1. The utility model provides a take slider bearing, a serial communication port, including shell (100), inner circle (32), force application device and application base are constituteed, shell (100) comprises fixed block (2) and slider (1), the combination of both forms an hole, be equipped with three recess (9) on the pore wall, parting plane (37) between fixed block (2) and slider (1) are established respectively in two recess (9) wherein, force application seat and fixed block (2) are fixed relatively, there is force application device between force application seat and slider (1), press slider (1) towards fixed block (2) direction, make slider (1), inner circle (32), the laminating of fixed block (2) three, utilize three recess (9), and then the laminating punishment between the hole of the excircle of formation inner circle (32) and shell divide into three sections.

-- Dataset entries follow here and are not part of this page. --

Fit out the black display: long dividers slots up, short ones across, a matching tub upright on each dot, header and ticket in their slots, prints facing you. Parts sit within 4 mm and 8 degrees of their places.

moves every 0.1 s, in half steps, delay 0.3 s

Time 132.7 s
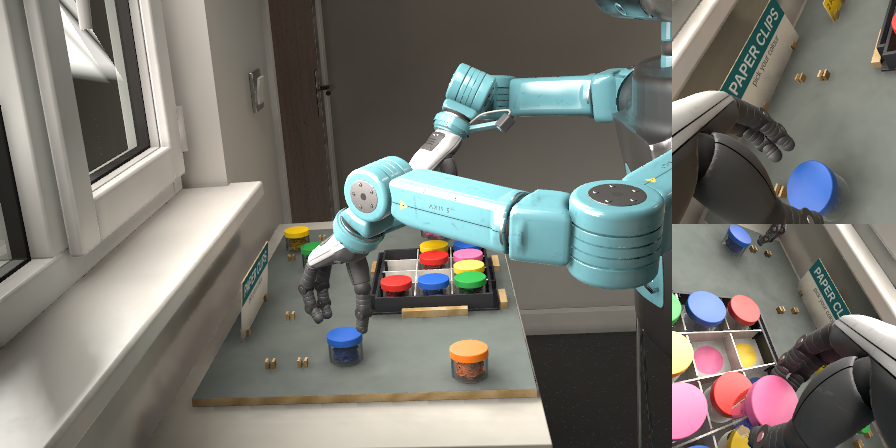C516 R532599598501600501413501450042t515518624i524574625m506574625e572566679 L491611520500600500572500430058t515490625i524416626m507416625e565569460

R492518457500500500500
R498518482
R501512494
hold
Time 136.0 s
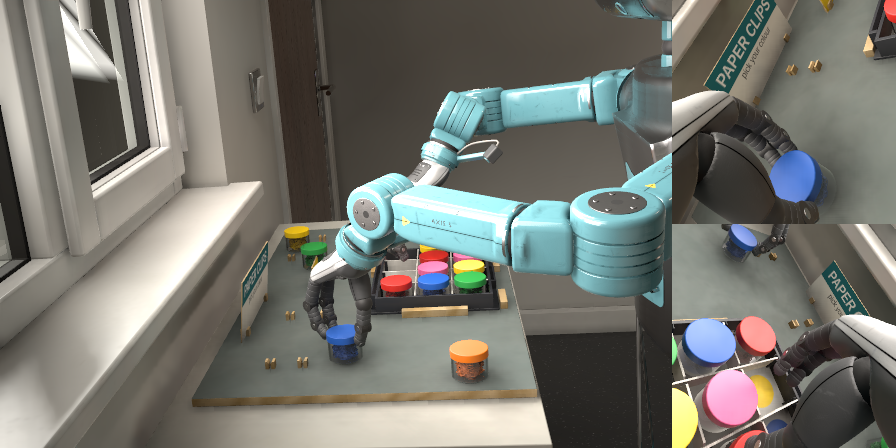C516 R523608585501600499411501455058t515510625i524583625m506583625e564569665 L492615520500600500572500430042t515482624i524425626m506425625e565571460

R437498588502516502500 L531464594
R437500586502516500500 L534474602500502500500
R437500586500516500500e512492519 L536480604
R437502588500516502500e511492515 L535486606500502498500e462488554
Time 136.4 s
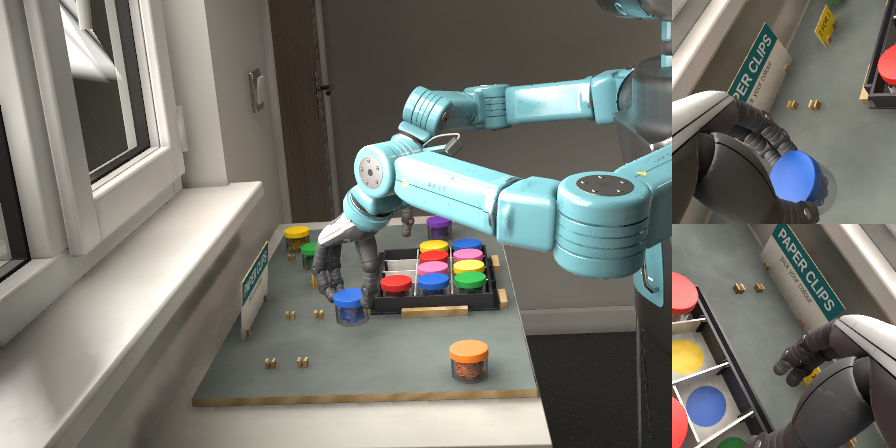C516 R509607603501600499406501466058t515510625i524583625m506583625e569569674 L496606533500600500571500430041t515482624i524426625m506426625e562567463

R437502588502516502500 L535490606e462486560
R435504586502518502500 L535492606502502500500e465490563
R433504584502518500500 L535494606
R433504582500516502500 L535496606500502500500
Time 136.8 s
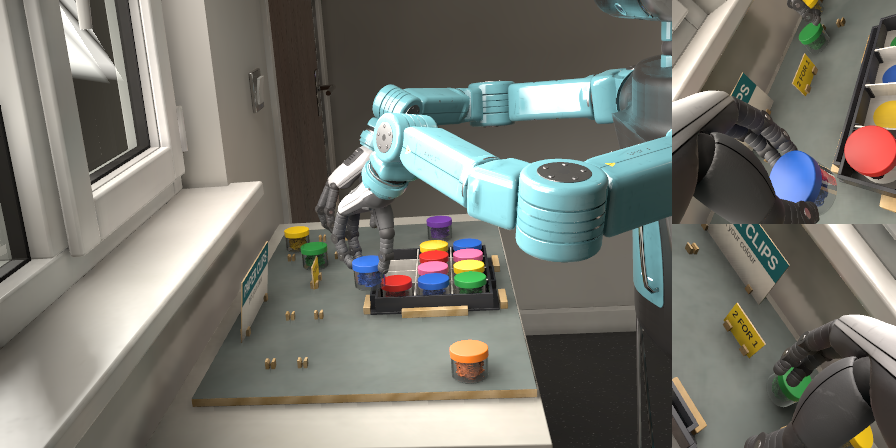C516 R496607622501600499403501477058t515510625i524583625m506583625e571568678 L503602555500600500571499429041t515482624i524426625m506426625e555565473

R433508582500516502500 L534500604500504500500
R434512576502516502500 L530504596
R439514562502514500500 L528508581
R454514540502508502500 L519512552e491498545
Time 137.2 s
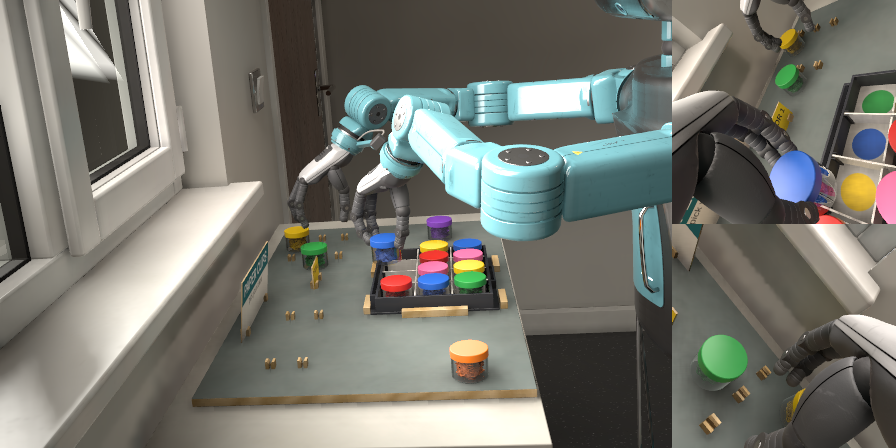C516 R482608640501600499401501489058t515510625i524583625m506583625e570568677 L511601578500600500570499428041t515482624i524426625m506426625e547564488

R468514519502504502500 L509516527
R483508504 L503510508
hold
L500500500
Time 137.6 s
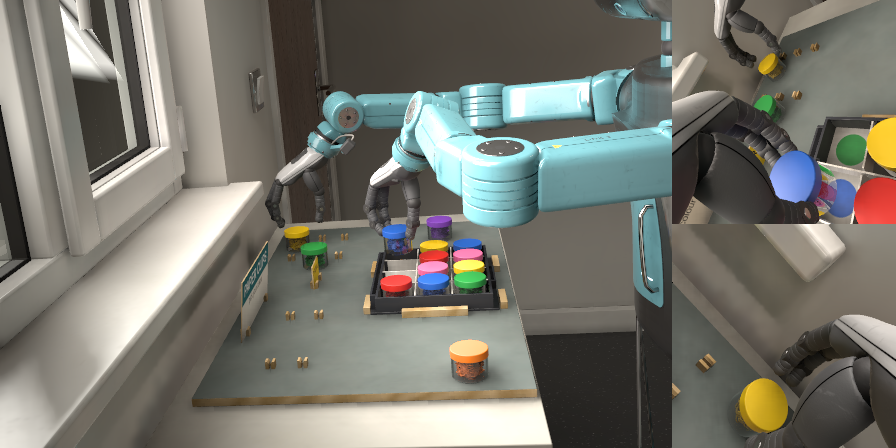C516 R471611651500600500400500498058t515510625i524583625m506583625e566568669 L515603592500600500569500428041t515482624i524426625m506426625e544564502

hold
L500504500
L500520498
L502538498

2. The slider bearing of claim 1 wherein: a plurality of rollers (34) are arranged between the shell and the inner ring (32), and when the force application device applies force, the shell combined by the floating block (1) and the fixed block (2) is pressed and attached to the inner ring (32) and the rollers (34) in the middle of the shell and the inner ring.

3. The slider bearing of claim 1 or 2, wherein: the central angle corresponding to the arc length of the groove (9) is 30-100 degrees, and the depth of the groove (9) is larger than the maximum protrusion value obtained on the arc center angle of any groove (9) on the inner ring.

4. The slider bearing of claim 1 wherein: the force application device is a spring (36) and/or an air cylinder and/or an oil cylinder and/or an elastic pressing plate.

5. The slider bearing of claim 1 wherein: the inner hole of the shell and the outer circle of the inner ring are matched into a cylinder or have a V-shaped section.

6. The slider bearing of claim 2 wherein: the bearing (3) is a cylindrical roller bearing.

7. The slider bearing of claim 2 wherein: the bearing (3) is a ball roller radial ball bearing.

8. The slider bearing of claim 2 wherein: the bearing (3) is a four-point contact ball bearing.

9. The slider bearing of claim 1 or 2, wherein: gaps are formed between the fixed blocks (2) and the floating blocks (1), so that the outer shell and the inner ring (32) can be kept close to each other after the outer shell and the inner ring (32) are worn.

10. The slider bearing of claim 1 wherein: the inner ring is of a solid shaft structure.